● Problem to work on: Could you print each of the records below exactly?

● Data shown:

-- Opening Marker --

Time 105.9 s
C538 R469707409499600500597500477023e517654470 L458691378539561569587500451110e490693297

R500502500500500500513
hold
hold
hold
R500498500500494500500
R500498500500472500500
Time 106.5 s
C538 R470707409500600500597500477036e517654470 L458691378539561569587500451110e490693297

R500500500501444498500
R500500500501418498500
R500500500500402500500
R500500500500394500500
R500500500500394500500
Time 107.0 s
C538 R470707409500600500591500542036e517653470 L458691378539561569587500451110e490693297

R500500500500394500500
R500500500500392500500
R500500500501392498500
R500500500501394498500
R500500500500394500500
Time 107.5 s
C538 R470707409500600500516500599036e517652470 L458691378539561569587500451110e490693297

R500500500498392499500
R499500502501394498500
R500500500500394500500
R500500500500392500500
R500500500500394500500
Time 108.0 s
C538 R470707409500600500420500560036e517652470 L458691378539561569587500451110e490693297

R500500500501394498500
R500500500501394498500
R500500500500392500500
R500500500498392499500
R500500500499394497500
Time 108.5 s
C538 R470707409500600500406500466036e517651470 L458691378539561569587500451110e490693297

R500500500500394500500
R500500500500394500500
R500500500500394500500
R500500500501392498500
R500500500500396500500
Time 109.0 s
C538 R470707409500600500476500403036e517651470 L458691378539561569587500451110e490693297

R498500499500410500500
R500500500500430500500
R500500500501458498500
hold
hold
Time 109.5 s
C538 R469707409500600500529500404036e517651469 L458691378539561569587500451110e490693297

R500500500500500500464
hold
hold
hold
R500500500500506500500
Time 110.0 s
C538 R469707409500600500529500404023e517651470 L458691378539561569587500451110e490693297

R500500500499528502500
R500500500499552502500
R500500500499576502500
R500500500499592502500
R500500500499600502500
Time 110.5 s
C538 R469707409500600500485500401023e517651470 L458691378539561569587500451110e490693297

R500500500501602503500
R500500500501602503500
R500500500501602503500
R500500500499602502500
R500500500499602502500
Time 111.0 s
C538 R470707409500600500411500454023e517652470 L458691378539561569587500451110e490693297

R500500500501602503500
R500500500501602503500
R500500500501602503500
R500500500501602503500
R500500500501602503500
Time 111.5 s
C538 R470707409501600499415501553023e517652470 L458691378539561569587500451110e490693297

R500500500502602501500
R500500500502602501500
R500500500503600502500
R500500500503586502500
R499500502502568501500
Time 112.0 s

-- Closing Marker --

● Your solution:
Time 105.9 s
C538 R469707409499600500597500477023e517654470 L458691378539561569587500451110e490693297

R500502500500500500513
hold
hold
hold
R500498500500494500500
R500498500500472500500
Time 106.5 s
C538 R470707409500600500597500477036e517654470 L458691378539561569587500451110e490693297

R500500500501444498500
R500500500501418498500
R500500500500402500500
R500500500500394500500
R500500500500394500500
Time 107.0 s
C538 R470707409500600500591500542036e517653470 L458691378539561569587500451110e490693297

R500500500500394500500
R500500500500392500500
R500500500501392498500
R500500500501394498500
R500500500500394500500
Time 107.5 s
C538 R470707409500600500516500599036e517652470 L458691378539561569587500451110e490693297

R500500500498392499500
R499500502501394498500
R500500500500394500500
R500500500500392500500
R500500500500394500500
Time 108.0 s
C538 R470707409500600500420500560036e517652470 L458691378539561569587500451110e490693297

R500500500501394498500
R500500500501394498500
R500500500500392500500
R500500500498392499500
R500500500499394497500
Time 108.5 s
C538 R470707409500600500406500466036e517651470 L458691378539561569587500451110e490693297

R500500500500394500500
R500500500500394500500
R500500500500394500500
R500500500501392498500
R500500500500396500500
Time 109.0 s
C538 R470707409500600500476500403036e517651470 L458691378539561569587500451110e490693297

R498500499500410500500
R500500500500430500500
R500500500501458498500
hold
hold
Time 109.5 s
C538 R469707409500600500529500404036e517651469 L458691378539561569587500451110e490693297

R500500500500500500464
hold
hold
hold
R500500500500506500500
Time 110.0 s
C538 R469707409500600500529500404023e517651470 L458691378539561569587500451110e490693297

R500500500499528502500
R500500500499552502500
R500500500499576502500
R500500500499592502500
R500500500499600502500
Time 110.5 s
C538 R469707409500600500485500401023e517651470 L458691378539561569587500451110e490693297

R500500500501602503500
R500500500501602503500
R500500500501602503500
R500500500499602502500
R500500500499602502500
Time 111.0 s
C538 R470707409500600500411500454023e517652470 L458691378539561569587500451110e490693297

R500500500501602503500
R500500500501602503500
R500500500501602503500
R500500500501602503500
R500500500501602503500
Time 111.5 s
C538 R470707409501600499415501553023e517652470 L458691378539561569587500451110e490693297

R500500500502602501500
R500500500502602501500
R500500500503600502500
R500500500503586502500
R499500502502568501500
Time 112.0 s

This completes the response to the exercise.